Justice Secretary Ken Clarke has announced that, as part of efficiency savings, all convicted criminals will be expected to put together their own cell using a government approved flat pack prison.

‘We simply cannot afford to keep on building new prisons,’ said Mr Clarke, ‘from next week every prisoner will be told to stay at home and assemble their own cell.’

Under the scheme, convicts will be issued with an MDF flat pack prison from IKEA’s Klinka criminal storage range – ‘the compact and stylish solution to your prison overpopulation needs.’

The system has been imported from Sweden where every prisoner lives inside a space saving storage unit. ‘The IKEA prison cells are a fantastic design,’ said police inspector Kurt Wallander, ‘you would be surprised at just how many hardened criminals can be stored away in one living room.’

Mr Clarke insisted that even though they would remain at home, locked in a box, the flat pack lags would still get the full prison experience: ‘these convicts will be sent everything they would get in a regular jail,’ he assured, ‘food, water, pornography and heroin.’

To ensure that prisoners stay inside their cells, they will receive regular visits from freelance prison officers. ‘We have to make sure that they are not sneaking out,’ said Officer Colin Jubbs, ‘in the pilot scheme one of them did try to escape by attaching little castors to the bottom of his box and wheeling himself off down the street. We soon caught him and placed him in solitary at the bottom of the garden.’
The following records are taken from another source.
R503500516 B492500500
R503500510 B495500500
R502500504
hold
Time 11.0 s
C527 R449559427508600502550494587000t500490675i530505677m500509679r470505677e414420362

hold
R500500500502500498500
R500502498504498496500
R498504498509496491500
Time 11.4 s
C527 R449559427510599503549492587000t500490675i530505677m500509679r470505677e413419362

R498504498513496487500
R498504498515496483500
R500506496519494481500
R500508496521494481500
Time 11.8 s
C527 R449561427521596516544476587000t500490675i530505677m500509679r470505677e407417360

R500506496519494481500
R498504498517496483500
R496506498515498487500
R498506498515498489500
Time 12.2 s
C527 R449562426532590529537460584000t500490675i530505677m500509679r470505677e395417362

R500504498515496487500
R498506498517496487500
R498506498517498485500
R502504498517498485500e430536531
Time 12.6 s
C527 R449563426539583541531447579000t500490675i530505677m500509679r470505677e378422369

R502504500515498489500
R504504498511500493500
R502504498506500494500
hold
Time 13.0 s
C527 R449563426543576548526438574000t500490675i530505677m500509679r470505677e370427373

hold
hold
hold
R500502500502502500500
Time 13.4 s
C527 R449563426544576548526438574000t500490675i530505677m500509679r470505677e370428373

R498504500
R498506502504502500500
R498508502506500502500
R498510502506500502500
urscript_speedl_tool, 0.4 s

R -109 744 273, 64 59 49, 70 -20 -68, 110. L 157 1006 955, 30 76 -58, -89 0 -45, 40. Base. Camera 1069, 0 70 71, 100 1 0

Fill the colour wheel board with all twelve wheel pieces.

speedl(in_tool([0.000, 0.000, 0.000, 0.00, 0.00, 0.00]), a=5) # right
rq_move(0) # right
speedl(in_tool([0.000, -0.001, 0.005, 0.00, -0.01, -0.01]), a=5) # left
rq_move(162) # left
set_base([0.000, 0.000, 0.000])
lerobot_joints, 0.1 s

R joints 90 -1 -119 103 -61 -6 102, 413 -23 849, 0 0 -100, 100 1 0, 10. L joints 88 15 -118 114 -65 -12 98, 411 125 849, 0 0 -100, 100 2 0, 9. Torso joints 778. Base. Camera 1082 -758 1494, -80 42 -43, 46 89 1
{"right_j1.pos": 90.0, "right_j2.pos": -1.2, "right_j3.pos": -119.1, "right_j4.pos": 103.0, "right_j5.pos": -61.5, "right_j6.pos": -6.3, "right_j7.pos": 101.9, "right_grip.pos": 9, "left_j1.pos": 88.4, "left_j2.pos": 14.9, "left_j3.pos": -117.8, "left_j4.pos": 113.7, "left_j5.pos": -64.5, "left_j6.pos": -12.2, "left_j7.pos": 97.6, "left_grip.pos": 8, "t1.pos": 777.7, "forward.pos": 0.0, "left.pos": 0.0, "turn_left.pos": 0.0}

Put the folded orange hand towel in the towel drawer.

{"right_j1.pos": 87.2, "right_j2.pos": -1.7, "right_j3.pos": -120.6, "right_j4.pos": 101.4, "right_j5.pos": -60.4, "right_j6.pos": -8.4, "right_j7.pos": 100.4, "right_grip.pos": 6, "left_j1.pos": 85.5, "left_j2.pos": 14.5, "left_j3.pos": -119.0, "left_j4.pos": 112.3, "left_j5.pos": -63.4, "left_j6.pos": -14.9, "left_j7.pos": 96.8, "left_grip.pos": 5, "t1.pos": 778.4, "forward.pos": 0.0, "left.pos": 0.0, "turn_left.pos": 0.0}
Some convicts have expressed concerns about the DIY prisons. ‘I got half way through building my cell when I realised that the all-important bars at the front were missing,’ said career criminal ‘Mad Jack’ McClaverty, ‘in the end I was forced to visit IKEA, hold the staff at gunpoint and steal the missing parts in order to serve my sentence.’

‘Putting these bloody units together is punishment enough,’ said another, ‘and my cell keeps falling apart which means I keep waking up to discover that I have accidentally escaped. At least in proper prison this can’t happen because all the screws are present.’

‘This scheme is more than just a money saving measure,’ insisted Mr Clarke, ‘it keeps criminals off the streets, out of trouble and neatly packed away in storage,’ adding, ‘flat pack prison works.’